Glance/Plus B3692A version C.02.15.00

sar:
/usr/bin/sar:
$Revision: 76.3.1.7 $
PATCH_10_20: sar.o 98/04/23

What versions are you using?
Alan Riggs
Honored Contributor

Re: SAR vs Glance

I don't believe you have the correct information on sar, Andy. My understanding is that avwait refers to the time a request waits in queue before gaining access to the disk. Avserv refers to the time it takes to service each request once it reaches the disk controller (seek, rotation, data transfer).

So . . . sar may still be misreporting, but it is not possible to determine that just from those two lines. Can you post the glance data and sar data side-by-side for the LUNs in question?
Andy Monks
Honored Contributor

Re: SAR vs Glance

I definitaly hadn't looked at the source for a while.

Alan is right. avserv is completely different and can't be calcuated as I did.

So, it's likely it that it's related to the different ways they obtain their data.
Alan Riggs
Honored Contributor

Re: SAR vs Glance

Actually, now that I think of it what are you looking at in glance to determine the average serv time? I do not recall that metric being available in glance.
Bhaskar Luitel
Advisor

Re: SAR vs Glance

There is a metric avaibale called 'dsk avg svctime' the help page of which describes it in the same way as 'sar -d's '. However this metric wasn't enabled by default.


the following sone number from glance and sar

device name dsk_avg_svctime util% phys/i/o

0/2/0/0 ... 4.64 100% 215.4 19.2
1/0 ..... 4.15 100% 220.2 16.2




sar -d

c7t9d4 100.00 3.68 247 4062 20.82 63.24
c9t10d2 99.20 3.50 202 3372 11.13 30.45


these devices files will map to the HW address above ( in glance)

Bhaskar Luitel
Advisor

Re: SAR vs Glance

Glance C.02.30.000 HP GlancePlus/UX
sar:

-r-xr-xr-x 1 bin bin 36864 May 12 1998 sar
ftwhpn3:/usr/sbin# what sar
sar:
$Revision: 82.1.1.3 $
PATCH_11_00: sar.o 98/05/12

thanks for your help
Alan Riggs
Honored Contributor

Re: SAR vs Glance

Ah, thanks for the info.
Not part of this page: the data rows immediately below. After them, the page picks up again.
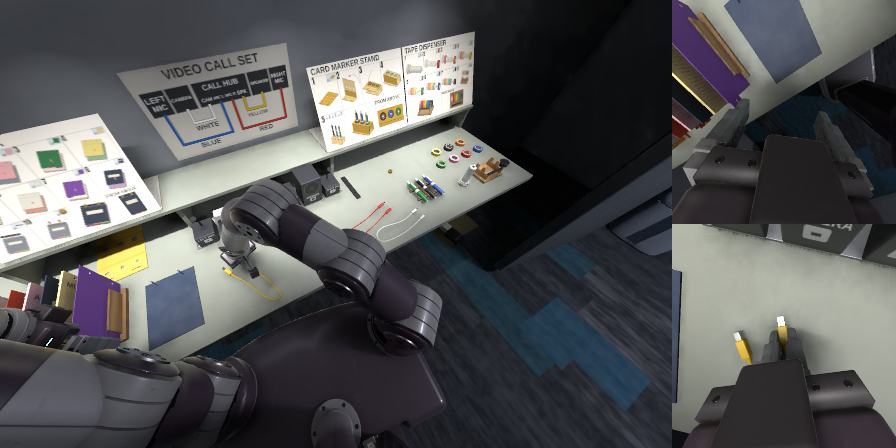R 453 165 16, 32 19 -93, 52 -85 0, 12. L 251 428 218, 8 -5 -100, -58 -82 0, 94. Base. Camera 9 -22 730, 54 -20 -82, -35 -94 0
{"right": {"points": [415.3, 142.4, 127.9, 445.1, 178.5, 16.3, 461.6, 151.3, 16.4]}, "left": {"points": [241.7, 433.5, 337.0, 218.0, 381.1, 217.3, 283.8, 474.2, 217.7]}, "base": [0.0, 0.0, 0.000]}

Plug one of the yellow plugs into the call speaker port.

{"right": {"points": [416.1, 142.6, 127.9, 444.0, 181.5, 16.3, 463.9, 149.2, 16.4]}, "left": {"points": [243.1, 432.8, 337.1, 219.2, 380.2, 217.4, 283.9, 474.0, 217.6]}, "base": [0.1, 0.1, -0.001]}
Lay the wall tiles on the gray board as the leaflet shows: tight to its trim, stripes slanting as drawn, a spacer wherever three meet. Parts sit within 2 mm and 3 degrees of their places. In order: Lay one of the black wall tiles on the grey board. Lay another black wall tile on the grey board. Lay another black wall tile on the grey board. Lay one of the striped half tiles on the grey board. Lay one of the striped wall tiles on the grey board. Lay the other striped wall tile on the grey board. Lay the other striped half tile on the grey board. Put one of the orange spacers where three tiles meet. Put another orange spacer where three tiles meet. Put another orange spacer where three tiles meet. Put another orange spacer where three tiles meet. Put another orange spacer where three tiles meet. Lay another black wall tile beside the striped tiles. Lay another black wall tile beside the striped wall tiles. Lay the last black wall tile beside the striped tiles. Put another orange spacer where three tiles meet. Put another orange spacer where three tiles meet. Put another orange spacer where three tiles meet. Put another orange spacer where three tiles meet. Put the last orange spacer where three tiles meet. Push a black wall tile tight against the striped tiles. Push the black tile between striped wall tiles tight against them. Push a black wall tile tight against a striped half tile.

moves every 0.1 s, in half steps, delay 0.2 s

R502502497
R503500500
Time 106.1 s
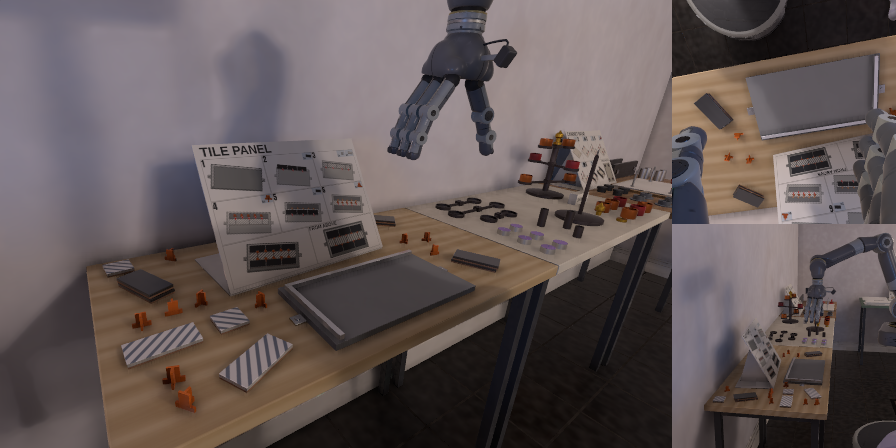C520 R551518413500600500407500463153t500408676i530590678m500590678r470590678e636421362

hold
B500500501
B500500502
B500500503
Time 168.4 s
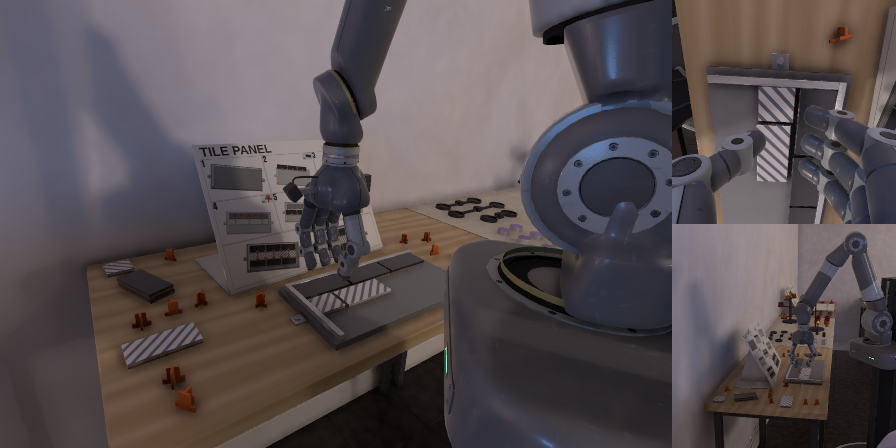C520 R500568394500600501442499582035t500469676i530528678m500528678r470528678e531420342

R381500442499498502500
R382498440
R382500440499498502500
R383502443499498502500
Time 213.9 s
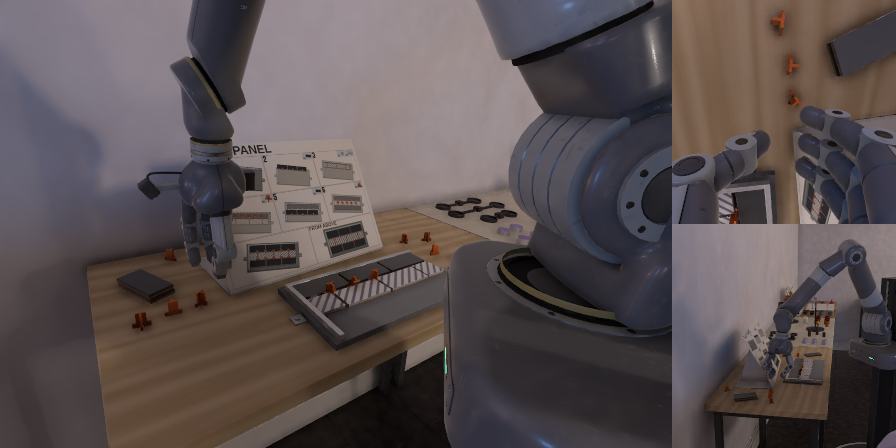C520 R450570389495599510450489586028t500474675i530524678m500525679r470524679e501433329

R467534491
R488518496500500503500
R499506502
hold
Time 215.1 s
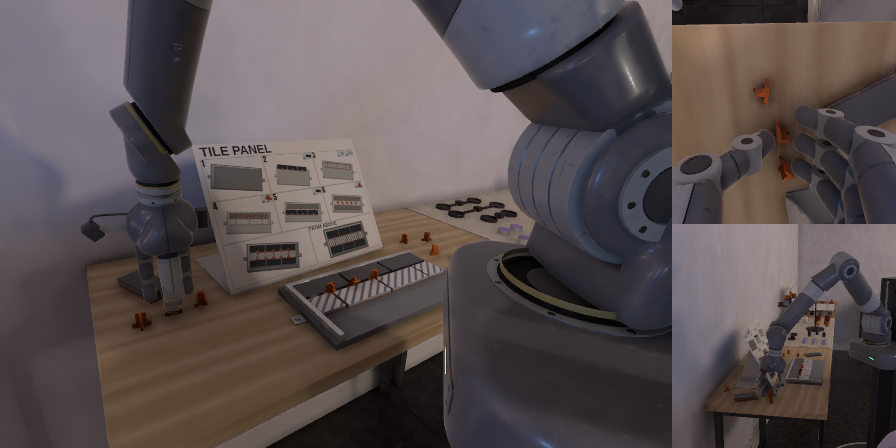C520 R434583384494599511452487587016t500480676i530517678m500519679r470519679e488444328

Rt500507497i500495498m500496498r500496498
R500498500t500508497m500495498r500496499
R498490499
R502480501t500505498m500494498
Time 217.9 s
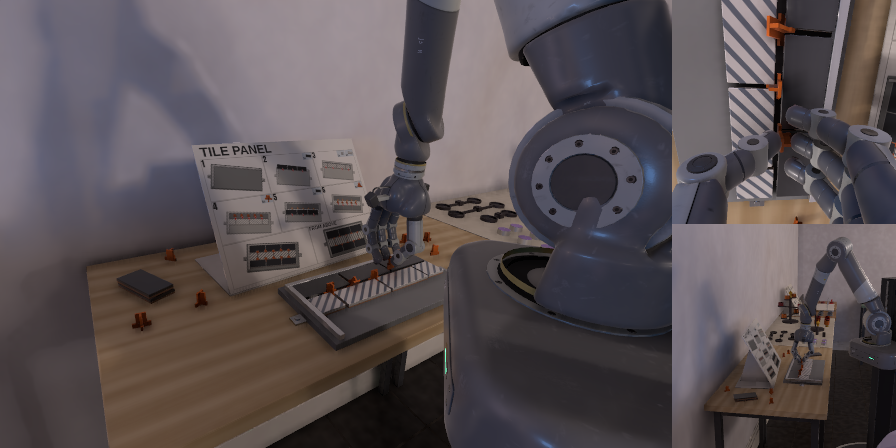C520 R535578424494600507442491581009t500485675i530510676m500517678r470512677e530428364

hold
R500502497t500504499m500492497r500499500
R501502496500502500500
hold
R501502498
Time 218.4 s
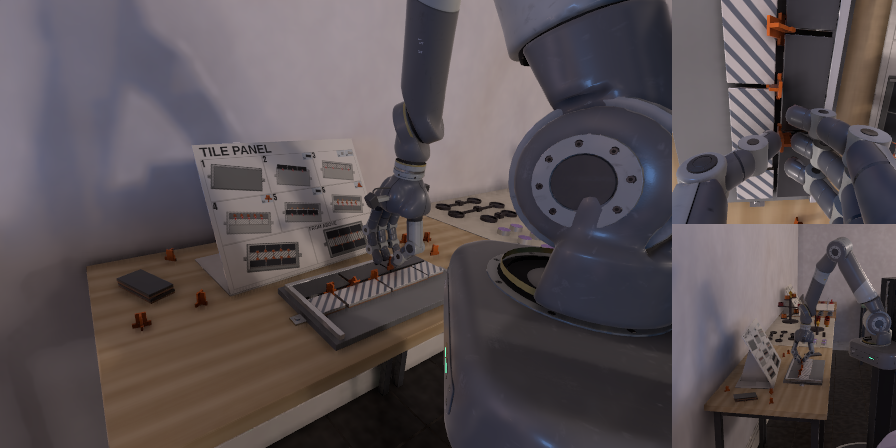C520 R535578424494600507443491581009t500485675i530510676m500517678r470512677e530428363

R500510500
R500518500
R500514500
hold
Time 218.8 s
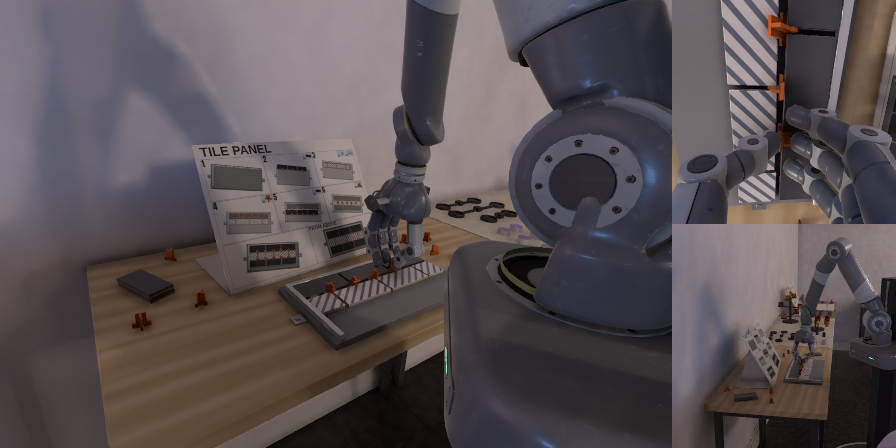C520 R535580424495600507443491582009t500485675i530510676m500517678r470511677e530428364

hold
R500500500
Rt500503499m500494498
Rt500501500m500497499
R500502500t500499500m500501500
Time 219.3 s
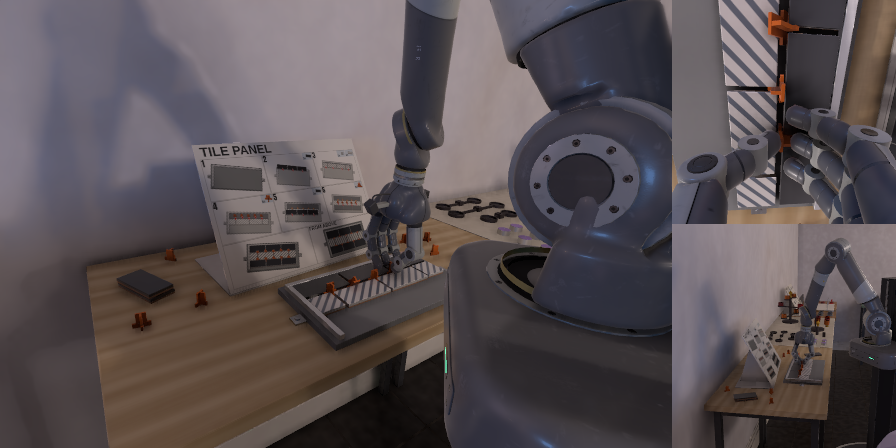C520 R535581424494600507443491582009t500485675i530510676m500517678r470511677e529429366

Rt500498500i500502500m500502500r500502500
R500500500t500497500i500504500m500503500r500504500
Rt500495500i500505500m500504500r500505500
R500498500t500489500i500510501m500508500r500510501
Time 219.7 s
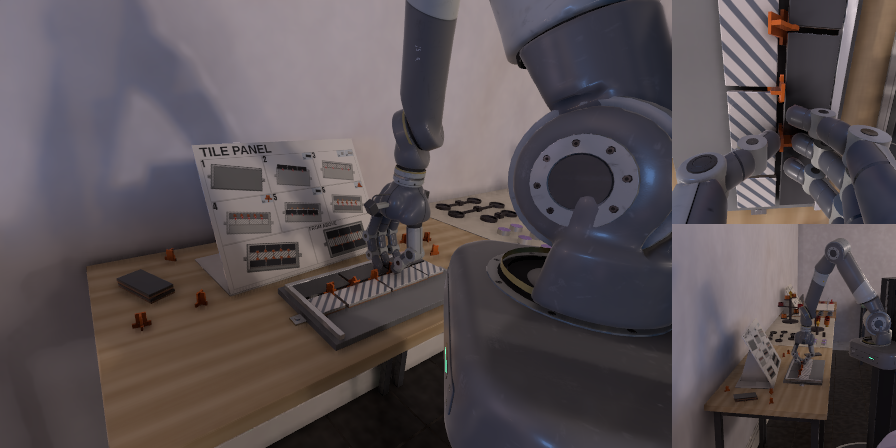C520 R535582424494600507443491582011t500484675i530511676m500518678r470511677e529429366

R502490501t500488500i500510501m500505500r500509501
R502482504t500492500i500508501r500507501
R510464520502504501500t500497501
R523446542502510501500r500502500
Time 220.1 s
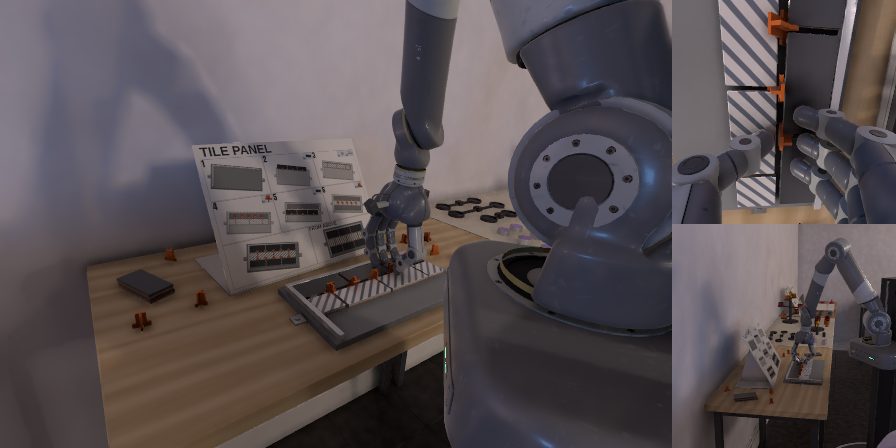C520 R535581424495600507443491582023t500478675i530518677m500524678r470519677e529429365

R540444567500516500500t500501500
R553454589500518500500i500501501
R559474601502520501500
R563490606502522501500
I have never investigated non-default glance monitors before. From a quick look, I think that the metrics might actually be measuring different things. Glance uses teh midaemon, which pulls information from the KI trace buffers. Sar uses pstat which queries kernel counters. The glance help page for BYDSK_AVG_SERVICE_TIME states: "service time is measured from the perspective of the kernel, not the disk device itself. For example, if a disk device can find the requested data in its cache, the average service time could be quicker than the speed of the physical disk hardware." Sar, I believe, reports only physical disk queries in the sar -d output. If my understanding is correct, then what you are seeing represents the difference between service time for all requests, including those that hit cache, and service time for requests that go to disk.

Which raises the question: how are your cache hit rates, especially for the period of your large nightly batch jobs?